80 Secara lebih spesifik, dalam konteks pembangunan pertanian dan perdesaan, Hartoyo (1995) telah melakukan studi mengenai pengaruh infrastruktur terhadap penawaran tanaman pangan di Pulau Jawa menggunakan pendekatan multi input multi output. Hasil studi ini menunjukkan bahwa pengurangan pengeluaran untuk irigasi sebesar 10 persen hanya akan mengurangi jumlah padi yang ditawarkan sekitar 0.42 persen, tetapi diikuti oleh kenaikan penawaran kacang tanah sekitar 1.09 persen. Hal ini berarti bahwa besarnya tambahan biaya yang digunakan untuk irigasi tidak diikuti oleh kenaikan produksi yang sebanding. Pengaruh pengurangan pengeluaran irigasi terhadap permintaan input juga relative kecil, yaitu kurang dari 1.5 persen. Dengan kenyataan ini maka pengurangan investasi irigasi, terutama untuk pembangunan jaringan irigasi baru di Jawa, tidak banyak berpengaruh terhadap penawaran tanaman pangan. Khusus infrastruktur jalan raya, studi ini menunjukkan bahwa peningkatan pengeluaran sebesar 10 persen akan menyebabkan penawaran jumlah padi, jagung, kedele, kacang tanah, dan ubi kayu meningkat berturut-turut sekitar 3.23 persen, 9.82 persen, 9.34 persen, dan 2.99 persen. Peningkatan ini juga diikuti oleh peningkatan permintaan pupuk urea dan TSP berturut-turut sekitar 4.92 persen dan 5.3 persen. Studi ini menyimpulkan bahwa pembangunan jalan raya mempunyai pengaruh yang lebih besar terhadap peningkatan produksi pertanian dan perekonomian perdesaan dibanding pembangunan prasarana irigasi. Sebagian besar studi-studi di atas menyimpulkan bahwa infrastruktur publik memiliki peran cukup besar terhadap peningkatan dan perluasan aktivitas ekonomi, pertumbuhan ekonomi dan produktivitas, penurunan disparitas antar wilayah, dan peningkatan pendapatan masyarakat perdesaan. Analisis dampak
81 peningkatan investasi infrastruktur hanya dilakukan untuk melihat dampaknya pada tingkat aktivitas ekonomi makro atau sektor-sektor ekonomi serta implikasinya terhadap keseimbangan spasial aktifitas ekonomi dan lokasi industri.

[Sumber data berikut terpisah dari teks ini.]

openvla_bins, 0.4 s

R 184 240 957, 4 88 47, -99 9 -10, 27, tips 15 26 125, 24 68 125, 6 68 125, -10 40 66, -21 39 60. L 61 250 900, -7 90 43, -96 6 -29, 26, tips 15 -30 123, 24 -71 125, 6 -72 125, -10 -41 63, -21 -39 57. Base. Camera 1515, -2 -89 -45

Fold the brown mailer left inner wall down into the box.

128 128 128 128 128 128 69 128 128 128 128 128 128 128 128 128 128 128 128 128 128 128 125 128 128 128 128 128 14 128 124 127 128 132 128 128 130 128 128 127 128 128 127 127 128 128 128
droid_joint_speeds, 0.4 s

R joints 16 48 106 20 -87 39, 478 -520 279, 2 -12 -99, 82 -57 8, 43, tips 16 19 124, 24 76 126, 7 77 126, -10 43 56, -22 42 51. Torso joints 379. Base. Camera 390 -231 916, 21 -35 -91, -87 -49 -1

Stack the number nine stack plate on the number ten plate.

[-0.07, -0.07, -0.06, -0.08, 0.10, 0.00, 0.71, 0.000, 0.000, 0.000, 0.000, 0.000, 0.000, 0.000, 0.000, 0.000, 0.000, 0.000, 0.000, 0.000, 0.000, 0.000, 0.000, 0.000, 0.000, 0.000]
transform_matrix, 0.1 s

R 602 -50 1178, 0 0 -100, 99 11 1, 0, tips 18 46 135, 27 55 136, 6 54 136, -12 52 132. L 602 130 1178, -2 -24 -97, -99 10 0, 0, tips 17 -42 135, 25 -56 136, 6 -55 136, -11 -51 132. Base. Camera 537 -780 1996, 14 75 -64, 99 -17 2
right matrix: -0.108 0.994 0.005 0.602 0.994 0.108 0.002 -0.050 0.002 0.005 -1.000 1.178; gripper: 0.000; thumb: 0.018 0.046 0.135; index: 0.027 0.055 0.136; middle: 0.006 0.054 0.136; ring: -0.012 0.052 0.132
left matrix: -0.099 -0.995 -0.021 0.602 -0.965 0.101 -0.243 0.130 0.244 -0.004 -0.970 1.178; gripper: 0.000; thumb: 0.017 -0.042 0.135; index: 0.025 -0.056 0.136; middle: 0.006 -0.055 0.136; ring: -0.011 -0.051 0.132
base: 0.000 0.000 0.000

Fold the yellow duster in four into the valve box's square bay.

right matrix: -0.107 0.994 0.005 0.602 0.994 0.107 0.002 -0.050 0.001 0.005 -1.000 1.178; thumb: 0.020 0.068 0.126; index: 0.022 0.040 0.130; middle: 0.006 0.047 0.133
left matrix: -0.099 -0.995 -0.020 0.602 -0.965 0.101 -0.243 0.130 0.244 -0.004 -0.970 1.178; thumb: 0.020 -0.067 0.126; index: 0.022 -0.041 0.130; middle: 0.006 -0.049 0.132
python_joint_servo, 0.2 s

Hal ini disebabkan studi-studi tersebut dilakukan dengan menggunakan pendekatan fungsi produksi, fungsi biaya atau pendekatan model keseimbangan parsial lainnya. Melalui pendekatan keseimbangan parsial, dampak infrastruktur terhadap keseluruhan aktivitas ekonomi yang saling terkait antara satu dengan yang lainnya mulai dari tingkat ekonomi sektoral dan rumah tangga hingga kinerja ekonomi makro dan ekonomi regional tidak dapat diketahui secara serentak. Padahal infrastruktur memiliki peran yang sangat sentral dalam setiap perekonomian sehingga ketersediaannya mempengaruhi aktivitas ekonomi secara luas. Melalui analisis keterkaitan antar sektor dalam sebuah model ekonomi keseimbangan umum yang berbasis model Input-Output, dampak infrastruktur terhadap aktivitas ekonomi yang saling terkait akan dapat ditangkap secara lebih baik apabila dibandingkan dengan pendekatan keseimbangan parsial. Keterbatasan studi-studi tersebut akan diatasi dengan mengaplikasikan model ekonomi keseimbangan umum. Analisis dilakukan secara terpadu antara ekonomi sektoral dan dimensi spasial yang ditekankan pada peran infrastruktur sebagi pendorong aktivitas ekonomi yang berbasis sektor pertanian.